Allo stesso tempo, nell'autunno e nell'inverno del 1998, l'Esercito di liberazione del Kosovo ha continuato le sue azioni contro la pubblica amministrazione serba, in primo luogo la polizia, contro la quale i serbi hanno immediatamente reagito. Volevano evitare un ulteriore deterioramento della situazione con la conferenza di Rambouillet (6-23 febbraio 1999), alla quale Milošević partecipò ancora una volta solo sotto una forte pressione di potere. Le delegazioni albanese e serba non si sono incontrate alla conferenza, ma nessuna delle due parti è stata entusiasta della proposta occidentale. Gli albanesi erano turbati dalla mancanza di un Kosovo indipendente, i serbi dalla prevista presenza della NATO in Kosovo (26.000 soldati). Allo stesso tempo, la diplomazia americana ha fatto diverse concessioni agli albanesi del Kosovo: ha presentato il piano di intervento della Nato e si è offerta di indire un referendum sulla loro indipendenza entro tre anni. Nonostante ciò, gli albanesi hanno firmato la proposta di pace solo poco dopo la scadenza e solo condizionatamente, con il grido che avrebbero negoziato con gli albanesi. I serbi non hanno firmato la proposta, ma hanno sollecitato ulteriori negoziati.
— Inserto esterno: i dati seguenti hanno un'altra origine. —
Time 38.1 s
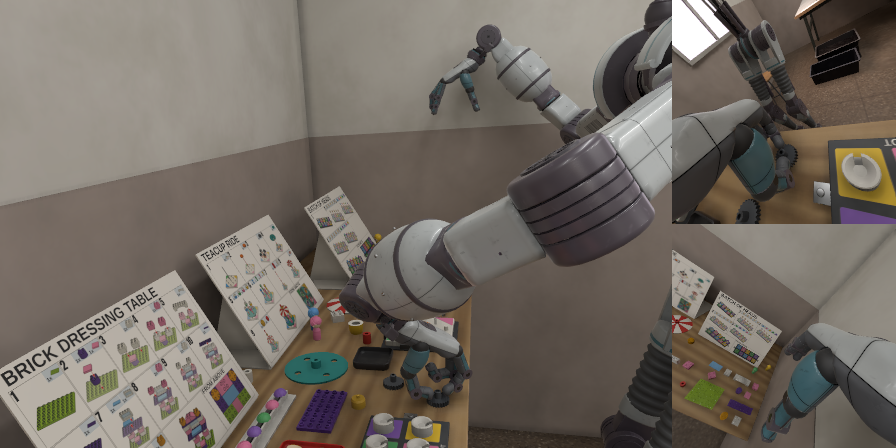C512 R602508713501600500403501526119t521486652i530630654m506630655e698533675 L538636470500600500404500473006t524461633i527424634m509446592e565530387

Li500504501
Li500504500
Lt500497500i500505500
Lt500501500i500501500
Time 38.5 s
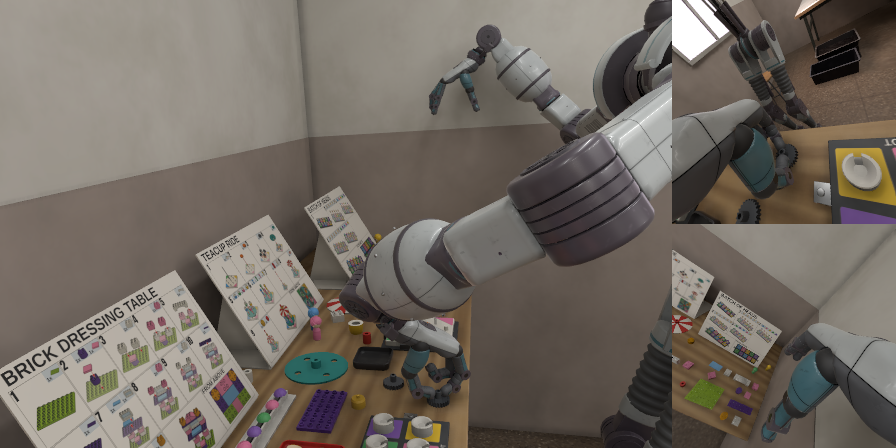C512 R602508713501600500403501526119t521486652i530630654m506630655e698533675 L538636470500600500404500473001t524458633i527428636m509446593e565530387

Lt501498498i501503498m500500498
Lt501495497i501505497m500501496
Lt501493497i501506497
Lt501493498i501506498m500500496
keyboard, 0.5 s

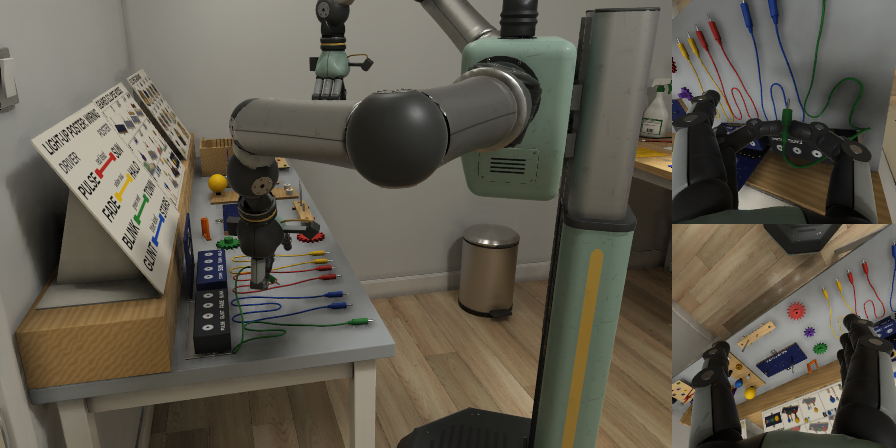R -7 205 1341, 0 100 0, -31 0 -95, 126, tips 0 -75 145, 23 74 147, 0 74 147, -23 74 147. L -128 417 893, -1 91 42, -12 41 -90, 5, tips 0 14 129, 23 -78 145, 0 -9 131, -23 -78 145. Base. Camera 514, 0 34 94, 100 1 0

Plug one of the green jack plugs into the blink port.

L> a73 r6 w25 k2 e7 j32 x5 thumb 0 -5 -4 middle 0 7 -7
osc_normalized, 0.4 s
Già durante i negoziati, hanno cercato di fare pressione sulla delegazione serba con la possibilità di attacchi aerei della NATO, ed è iniziata anche l'organizzazione delle forze della NATO. Gli USA hanno annunciato la disponibilità a inviare in Kosovo un contingente militare compreso tra 2.400 e 4.000 persone. Questo numero salì presto a 10.000.

L'ultimo round di negoziati è iniziato il 15 marzo 1999 a Parigi. A quel tempo gli albanesi firmarono la proposta, ma i serbi non erano disposti a farlo, ma chiesero una serie di emendamenti. La conferenza è stata un fallimento, le condizioni impossibili non sono state accettate dai serbi. Sebbene Holbrooke abbia fatto un ultimo tentativo per convincere Milošević, anche questo non ha avuto successo.

Durante i negoziati, la Camera dei Rappresentanti del Parlamento americano ha autorizzato (219:191) il presidente a inviare truppe americane in Kosovo come parte della NATO. Questo è stato successivamente ampliato per effettuare attacchi aerei e attacchi missilistici. La determinazione della superpotenza ad intervenire è stata chiaramente dimostrata dalla dichiarazione del presidente Clinton in una conferenza stampa secondo cui il conflitto in Kosovo minaccia gli interessi americani. Ha anche richiamato l'attenzione sul fatto che se la NATO non avesse agito, ci sarebbe stata più carneficina nella regione.

Il regime serbo ha cercato di creare una situazione pronta e, a tal fine, ha iniziato a espellere la popolazione albanese dal Kosovo nel contesto dell'operazione Horseshoe. L'operazione prende il nome dalla forma delle direzioni operative: le unità serbe attaccanti ad arco semicircolare cercavano di cacciare gli albanesi dall'area verso l'Albania esercitando pressioni in direzione sud-ovest, riducendo così il loro peso etnico. Allo stesso tempo, sono stati richiamati gli osservatori internazionali, il che ha prefigurato l'imminente inizio degli attacchi aerei.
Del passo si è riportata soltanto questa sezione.